Intelligent systems are pervasive in modern day life, from the apparent mind reading of the Internet to hearing aids listening in on our conversations. Understanding how man and machine interacts and how advanced data analysis can affect our productivity and personal quality of life, is the basis of our research.
At this section we research information processing in man and computer with a particular focus on the signals exchanged between the two: Audio, imagery, behaviour, and the opportunities these signals offer for modelling and prediction.
Our research is based on statistical machine learning and signal processing, on quantitative analysis of digital media and text, on mobility and complex networks, and on cognitive psychology.
Neuroinformatics research concerns new methods for analysis of neuroscience data and efforts to integrate and curate neuroscience databases.
Our neuroinformatics research has made basic contributions to neuroimaging, including the first “mind reading” methods for fMRI and PET imaging. We have introduced machine learning in neuroimaging, developed the Brede neuroimaging database, and contributed tools for resampling based optimization of neuroimaging pipelines (NPAIRS).
Current research concerns real-time methods for fMRI and EEG, connectivity modeling, and new search engine paradigms.
Lars Kai Hansen Professor, head of section
Machine learning turns abstract data into active knowledge by identifying predictive relations. Machine learning has become a major driver of the knowledge-based society.
It drives the Google economy, empowers bioinformatics, and enables mind reading in neuroimaging through neuroinformatics. Our research in machine learning is rooted in statistics and in resampling-based methods. It has a strong algorithmic component.
Current research concerns sparse representations, infinite models, multiway methods and complex networks.
Both human brains and computers are information processing systems. Many computing problems are trivial for humans while very difficult for machines, e.g. face recognition, language and content based search.

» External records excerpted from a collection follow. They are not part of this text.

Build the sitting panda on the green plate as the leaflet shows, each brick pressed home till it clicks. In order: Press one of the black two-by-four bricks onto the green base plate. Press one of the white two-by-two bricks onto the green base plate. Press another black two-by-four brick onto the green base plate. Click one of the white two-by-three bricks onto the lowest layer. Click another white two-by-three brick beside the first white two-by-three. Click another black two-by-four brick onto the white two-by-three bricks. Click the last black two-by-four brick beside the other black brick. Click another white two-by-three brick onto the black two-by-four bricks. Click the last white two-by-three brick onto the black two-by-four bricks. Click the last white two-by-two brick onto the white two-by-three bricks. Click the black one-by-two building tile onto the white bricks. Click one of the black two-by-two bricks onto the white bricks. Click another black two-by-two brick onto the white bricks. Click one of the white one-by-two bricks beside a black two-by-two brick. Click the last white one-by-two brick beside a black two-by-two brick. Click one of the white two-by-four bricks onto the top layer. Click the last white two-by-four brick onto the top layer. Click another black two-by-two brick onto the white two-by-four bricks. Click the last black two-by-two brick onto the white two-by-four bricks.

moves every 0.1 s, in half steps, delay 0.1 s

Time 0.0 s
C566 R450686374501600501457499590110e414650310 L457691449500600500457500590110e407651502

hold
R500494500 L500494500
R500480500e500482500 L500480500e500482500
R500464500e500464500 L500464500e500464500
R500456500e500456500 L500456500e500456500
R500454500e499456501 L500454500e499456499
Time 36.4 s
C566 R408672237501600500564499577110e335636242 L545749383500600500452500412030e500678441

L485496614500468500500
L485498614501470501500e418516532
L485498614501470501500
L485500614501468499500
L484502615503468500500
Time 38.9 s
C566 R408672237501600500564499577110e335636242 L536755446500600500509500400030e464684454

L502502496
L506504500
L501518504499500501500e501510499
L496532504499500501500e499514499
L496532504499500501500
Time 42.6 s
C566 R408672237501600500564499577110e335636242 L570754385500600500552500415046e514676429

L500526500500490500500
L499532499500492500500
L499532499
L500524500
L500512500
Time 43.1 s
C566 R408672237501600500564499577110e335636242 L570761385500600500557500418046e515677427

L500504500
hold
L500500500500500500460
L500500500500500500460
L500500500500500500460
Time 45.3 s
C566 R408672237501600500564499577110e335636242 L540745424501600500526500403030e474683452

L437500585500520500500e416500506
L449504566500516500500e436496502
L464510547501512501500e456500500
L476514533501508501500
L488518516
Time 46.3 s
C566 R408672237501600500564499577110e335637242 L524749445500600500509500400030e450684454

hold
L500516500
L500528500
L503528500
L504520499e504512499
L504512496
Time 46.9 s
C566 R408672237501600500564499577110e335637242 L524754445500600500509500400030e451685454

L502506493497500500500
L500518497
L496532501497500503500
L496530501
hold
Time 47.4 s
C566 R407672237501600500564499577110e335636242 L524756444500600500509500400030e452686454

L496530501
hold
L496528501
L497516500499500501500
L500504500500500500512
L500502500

Other computing problems are trivial for machines on the other hand but hard for humans, e.g. reasoning, judgment based on probabilities and handling large amounts of information.
Experimentation and modeling of cognitive psychology makes the difference between humans and machines clearer and helps us understand and improve human-computer interactions.
Currently, in the Cognitive Science and Technology lab, we study human cognition and perception through behavioral and neurophysiological experiments combined with mathematical modeling. Our purpose is to understand human cognition in a way that can be used to develop artificial cognitive systems.
Human-computer interaction (HCI) concerns design, implementation, and evaluation of systems and processes involving humans and computers. This becomes increasingly important as human well-being and productivity rely more and more on information processing and services.
Our research in HCI concerns the interaction between humans and intelligent systems with a specific focus on the signals they exchange. This includes audio, video, and physiological signals.
Our vision is to design profound cognitive systems for augmented human cognition in real-life environments. We have contributed real-life demonstrations of augmented cognition in the context of mobile applications, audio search engines, and scientific discovery.